Monitorar sua propriedade de nuvem do Azure

  1. Definir escopo de monitoramento. Determine as responsabilidades com base nos modelos de implantação. Concentre-se na integridade do serviço, segurança, conformidade, custo e dados em todos os modelos.

  2. Planejar a estratégia de monitoramento. Escolha abordagens de gerenciamento centralizadas ou compartilhadas. Recursos de inventário usando o Azure Resource Graph, definem requisitos de dados, estabelecem categorias de alerta e testam continuamente.

  3. Solução de monitoramento de design. Use o Azure Monitor como o hub central com o Azure Arc para coleção de vários ambientes. Centralize o armazenamento de dados, automatize por meio do Azure Policy e otimize os custos regularmente.

  4. Configure o monitoramento abrangente. Monitore a integridade do serviço, a segurança por meio do Microsoft Entra e do Defender, a conformidade por meio do Azure Policy, os custos por meio do Gerenciamento de Custos e o desempenho do aplicativo com o Application Insights.

  5. Configurar alertas. Defina limites usando alertas do Azure Monitor com recursos dinâmicos. Categorize a gravidade, rote as notificações por meio de grupos de ações e use a integração de email, SMS ou ITSM.

  6. Criar visualizações. Crie painéis usando pastas de trabalho do Azure Monitor para análise e painéis do portal para versões gerais. Personalizar exibições para equipes técnicas e públicos de gerenciamento.

Proteja seu ambiente de nuvem

  1. Verifique a confiabilidade. Implemente estratégias de redundância e recuperação com base na prioridade da carga de trabalho. Atribua SLOs de tempo de atividade e objetivos de recuperação alinhados com a criticidade dos negócios.

  2. Proteger dados. Configure a replicação e o backup com suporte a requisitos de RTO e RPO. Use a replicação síncrona entre zonas e a replicação entre regiões para cargas de trabalho críticas.

  3. Crie aplicativos resilientes. Crie aplicativos de autorrecuperação que lidam com falhas normalmente e se recuperam automaticamente de problemas transitórios.

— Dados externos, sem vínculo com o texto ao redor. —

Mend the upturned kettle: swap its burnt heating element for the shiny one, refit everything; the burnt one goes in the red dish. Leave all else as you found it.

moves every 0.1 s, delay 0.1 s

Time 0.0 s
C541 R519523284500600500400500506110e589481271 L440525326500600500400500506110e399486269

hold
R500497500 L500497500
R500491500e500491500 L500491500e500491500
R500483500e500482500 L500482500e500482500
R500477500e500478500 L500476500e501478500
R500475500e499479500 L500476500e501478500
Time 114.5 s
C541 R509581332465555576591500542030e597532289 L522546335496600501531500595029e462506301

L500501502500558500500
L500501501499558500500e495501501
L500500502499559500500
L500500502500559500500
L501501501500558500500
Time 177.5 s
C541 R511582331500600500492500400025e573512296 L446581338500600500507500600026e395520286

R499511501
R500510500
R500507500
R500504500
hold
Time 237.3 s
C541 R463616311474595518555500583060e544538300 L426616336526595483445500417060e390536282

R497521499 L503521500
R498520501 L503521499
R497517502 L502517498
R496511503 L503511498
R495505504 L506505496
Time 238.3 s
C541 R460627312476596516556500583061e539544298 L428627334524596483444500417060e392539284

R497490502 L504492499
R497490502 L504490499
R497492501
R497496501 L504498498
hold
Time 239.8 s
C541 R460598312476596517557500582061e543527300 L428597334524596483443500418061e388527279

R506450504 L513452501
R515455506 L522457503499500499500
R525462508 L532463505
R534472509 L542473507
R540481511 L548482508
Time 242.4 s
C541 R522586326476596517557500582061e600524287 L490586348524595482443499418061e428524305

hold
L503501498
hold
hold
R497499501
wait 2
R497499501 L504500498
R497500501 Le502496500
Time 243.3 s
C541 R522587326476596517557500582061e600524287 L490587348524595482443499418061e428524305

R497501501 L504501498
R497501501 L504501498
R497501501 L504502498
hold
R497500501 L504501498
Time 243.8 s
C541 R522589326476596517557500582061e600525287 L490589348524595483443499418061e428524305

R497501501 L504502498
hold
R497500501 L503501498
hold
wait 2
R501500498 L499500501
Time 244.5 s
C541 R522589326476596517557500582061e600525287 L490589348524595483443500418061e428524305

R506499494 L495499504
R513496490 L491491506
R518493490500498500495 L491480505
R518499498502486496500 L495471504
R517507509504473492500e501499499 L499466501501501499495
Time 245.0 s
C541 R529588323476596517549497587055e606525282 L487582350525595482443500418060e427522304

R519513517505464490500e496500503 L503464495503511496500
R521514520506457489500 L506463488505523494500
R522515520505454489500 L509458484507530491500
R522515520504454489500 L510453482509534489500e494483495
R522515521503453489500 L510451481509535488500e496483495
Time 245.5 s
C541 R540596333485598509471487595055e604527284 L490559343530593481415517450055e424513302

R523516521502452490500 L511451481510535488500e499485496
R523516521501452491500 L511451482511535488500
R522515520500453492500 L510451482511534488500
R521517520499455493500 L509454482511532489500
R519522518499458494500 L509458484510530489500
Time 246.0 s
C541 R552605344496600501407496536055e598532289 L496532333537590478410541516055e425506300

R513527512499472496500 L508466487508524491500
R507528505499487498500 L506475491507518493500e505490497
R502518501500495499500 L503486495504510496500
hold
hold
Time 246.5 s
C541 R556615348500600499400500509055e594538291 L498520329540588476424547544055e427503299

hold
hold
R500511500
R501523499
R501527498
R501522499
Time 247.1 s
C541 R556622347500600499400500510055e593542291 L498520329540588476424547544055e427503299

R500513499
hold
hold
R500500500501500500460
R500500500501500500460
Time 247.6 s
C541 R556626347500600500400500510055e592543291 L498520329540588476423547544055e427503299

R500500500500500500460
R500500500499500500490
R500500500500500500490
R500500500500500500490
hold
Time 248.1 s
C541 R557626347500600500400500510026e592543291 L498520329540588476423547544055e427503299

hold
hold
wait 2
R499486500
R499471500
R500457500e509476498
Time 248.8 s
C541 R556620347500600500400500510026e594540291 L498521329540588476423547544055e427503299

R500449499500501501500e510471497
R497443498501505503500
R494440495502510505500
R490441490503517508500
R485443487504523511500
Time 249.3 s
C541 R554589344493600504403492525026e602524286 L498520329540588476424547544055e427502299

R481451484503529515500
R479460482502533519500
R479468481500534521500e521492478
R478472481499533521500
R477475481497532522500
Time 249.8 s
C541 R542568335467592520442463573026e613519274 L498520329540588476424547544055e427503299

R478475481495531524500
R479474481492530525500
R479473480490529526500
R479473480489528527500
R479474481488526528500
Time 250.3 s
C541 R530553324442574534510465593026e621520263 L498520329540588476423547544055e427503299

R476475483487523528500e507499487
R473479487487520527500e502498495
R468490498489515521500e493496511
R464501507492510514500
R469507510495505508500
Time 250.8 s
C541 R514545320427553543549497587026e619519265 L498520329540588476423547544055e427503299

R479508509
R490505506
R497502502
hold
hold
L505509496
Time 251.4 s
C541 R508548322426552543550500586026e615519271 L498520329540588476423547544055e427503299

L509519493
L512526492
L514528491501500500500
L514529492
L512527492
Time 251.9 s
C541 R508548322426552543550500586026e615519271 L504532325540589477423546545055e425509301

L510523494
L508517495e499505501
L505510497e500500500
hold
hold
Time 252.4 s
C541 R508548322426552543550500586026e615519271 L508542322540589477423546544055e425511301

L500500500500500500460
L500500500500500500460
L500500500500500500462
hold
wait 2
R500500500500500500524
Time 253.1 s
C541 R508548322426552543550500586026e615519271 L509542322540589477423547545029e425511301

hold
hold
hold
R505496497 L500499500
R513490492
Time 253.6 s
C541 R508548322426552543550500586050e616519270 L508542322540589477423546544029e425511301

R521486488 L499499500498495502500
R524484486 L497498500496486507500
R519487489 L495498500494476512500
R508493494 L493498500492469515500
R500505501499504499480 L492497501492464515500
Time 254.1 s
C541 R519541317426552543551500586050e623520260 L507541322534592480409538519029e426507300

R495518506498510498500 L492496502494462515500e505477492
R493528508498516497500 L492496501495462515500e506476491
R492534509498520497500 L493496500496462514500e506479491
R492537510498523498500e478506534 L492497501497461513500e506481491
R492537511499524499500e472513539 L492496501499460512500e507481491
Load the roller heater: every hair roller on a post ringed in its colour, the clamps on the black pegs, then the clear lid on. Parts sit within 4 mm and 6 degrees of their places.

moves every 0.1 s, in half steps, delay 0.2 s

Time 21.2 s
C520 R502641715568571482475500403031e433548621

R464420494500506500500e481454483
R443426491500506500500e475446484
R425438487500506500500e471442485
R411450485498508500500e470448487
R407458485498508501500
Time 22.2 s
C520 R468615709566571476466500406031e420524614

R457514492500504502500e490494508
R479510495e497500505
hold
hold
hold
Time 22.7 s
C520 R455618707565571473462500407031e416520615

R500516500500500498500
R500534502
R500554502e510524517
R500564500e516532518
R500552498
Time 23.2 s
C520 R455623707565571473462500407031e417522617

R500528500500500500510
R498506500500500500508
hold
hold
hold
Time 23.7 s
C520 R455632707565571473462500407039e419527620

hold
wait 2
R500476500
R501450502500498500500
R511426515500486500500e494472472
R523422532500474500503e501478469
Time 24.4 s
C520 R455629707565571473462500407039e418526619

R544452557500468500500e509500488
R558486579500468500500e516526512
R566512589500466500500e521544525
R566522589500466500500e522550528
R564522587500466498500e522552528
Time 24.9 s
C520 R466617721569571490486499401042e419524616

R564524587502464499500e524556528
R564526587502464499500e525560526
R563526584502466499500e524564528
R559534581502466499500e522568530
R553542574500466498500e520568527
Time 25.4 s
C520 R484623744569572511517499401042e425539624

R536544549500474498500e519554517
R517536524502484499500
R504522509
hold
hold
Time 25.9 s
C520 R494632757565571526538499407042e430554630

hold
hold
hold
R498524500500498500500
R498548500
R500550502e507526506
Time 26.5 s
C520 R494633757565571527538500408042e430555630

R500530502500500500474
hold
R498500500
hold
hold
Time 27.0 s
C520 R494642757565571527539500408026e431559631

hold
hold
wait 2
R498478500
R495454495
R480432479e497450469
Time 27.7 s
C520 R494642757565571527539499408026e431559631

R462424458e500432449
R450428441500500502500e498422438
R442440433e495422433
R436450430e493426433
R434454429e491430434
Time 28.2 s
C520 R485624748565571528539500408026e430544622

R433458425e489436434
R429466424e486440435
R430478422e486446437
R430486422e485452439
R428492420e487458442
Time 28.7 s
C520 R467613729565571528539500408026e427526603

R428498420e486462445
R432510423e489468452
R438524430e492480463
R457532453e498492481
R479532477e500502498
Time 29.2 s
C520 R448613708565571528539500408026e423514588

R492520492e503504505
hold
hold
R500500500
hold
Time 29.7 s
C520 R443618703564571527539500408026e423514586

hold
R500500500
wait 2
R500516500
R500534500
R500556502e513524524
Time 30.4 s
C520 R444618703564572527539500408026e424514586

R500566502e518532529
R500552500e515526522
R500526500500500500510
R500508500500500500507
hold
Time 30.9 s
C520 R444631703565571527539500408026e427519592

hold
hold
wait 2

  4. Implantar infraestrutura redundante. Use várias zonas de disponibilidade e regiões com base na prioridade. Calcule os SLAs compostos e implemente estratégias de balanceamento de carga.

  5. Planeje a continuidade dos negócios. Crie procedimentos de recuperação testados, detecte falhas em um minuto, responda com os procedimentos apropriados e analise incidentes para aprimoramento.

  6. Opere a segurança. Padronizar ferramentas de segurança, ambientes de linha de base, aplicar controles de acesso e criptografia e atribuir responsabilidades de segurança claras.

  7. Lidar com incidentes de segurança. Desenvolva planos de resposta testados com funções definidas. Use o Microsoft Sentinel para monitorar, ativar respostas imediatamente e analisar incidentes para melhoria.

Para obter diretrizes detalhadas, consulte Gerenciar sua propriedade do Azure.